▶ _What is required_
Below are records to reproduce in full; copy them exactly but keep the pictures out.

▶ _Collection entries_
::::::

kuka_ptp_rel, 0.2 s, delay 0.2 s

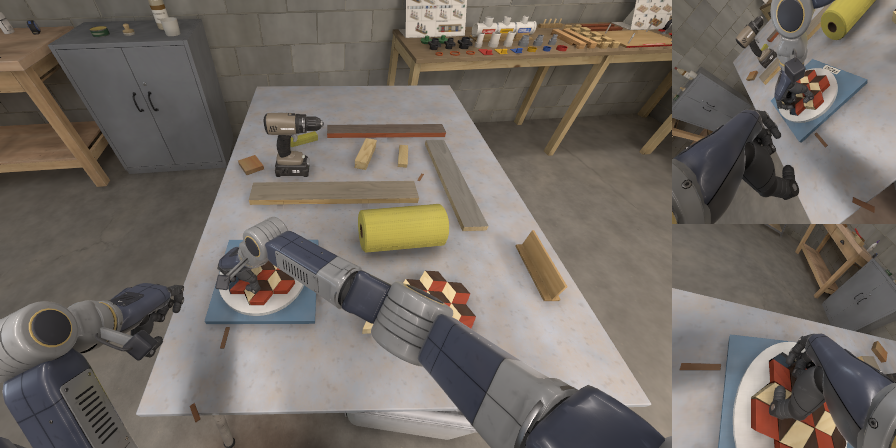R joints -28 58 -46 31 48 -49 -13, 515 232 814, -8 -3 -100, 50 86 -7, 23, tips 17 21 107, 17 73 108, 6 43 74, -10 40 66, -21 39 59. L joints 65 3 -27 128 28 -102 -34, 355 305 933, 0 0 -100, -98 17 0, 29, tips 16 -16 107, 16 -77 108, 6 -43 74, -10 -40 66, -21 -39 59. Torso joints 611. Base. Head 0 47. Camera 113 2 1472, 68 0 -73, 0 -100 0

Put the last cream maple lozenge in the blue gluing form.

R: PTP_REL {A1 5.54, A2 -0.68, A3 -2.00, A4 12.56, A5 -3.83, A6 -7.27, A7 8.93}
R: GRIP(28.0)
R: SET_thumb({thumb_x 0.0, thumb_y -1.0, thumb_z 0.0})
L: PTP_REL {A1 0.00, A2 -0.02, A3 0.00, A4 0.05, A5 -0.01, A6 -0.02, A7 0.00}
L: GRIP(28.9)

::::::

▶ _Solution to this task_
kuka_ptp_rel, 0.2 s, delay 0.2 s

R joints -28 58 -46 31 48 -49 -13, 515 232 814, -8 -3 -100, 50 86 -7, 23, tips 17 21 107, 17 73 108, 6 43 74, -10 40 66, -21 39 59. L joints 65 3 -27 128 28 -102 -34, 355 305 933, 0 0 -100, -98 17 0, 29, tips 16 -16 107, 16 -77 108, 6 -43 74, -10 -40 66, -21 -39 59. Torso joints 611. Base. Head 0 47. Camera 113 2 1472, 68 0 -73, 0 -100 0

Put the last cream maple lozenge in the blue gluing form.

R: PTP_REL {A1 5.54, A2 -0.68, A3 -2.00, A4 12.56, A5 -3.83, A6 -7.27, A7 8.93}
R: GRIP(28.0)
R: SET_thumb({thumb_x 0.0, thumb_y -1.0, thumb_z 0.0})
L: PTP_REL {A1 0.00, A2 -0.02, A3 0.00, A4 0.05, A5 -0.01, A6 -0.02, A7 0.00}
L: GRIP(28.9)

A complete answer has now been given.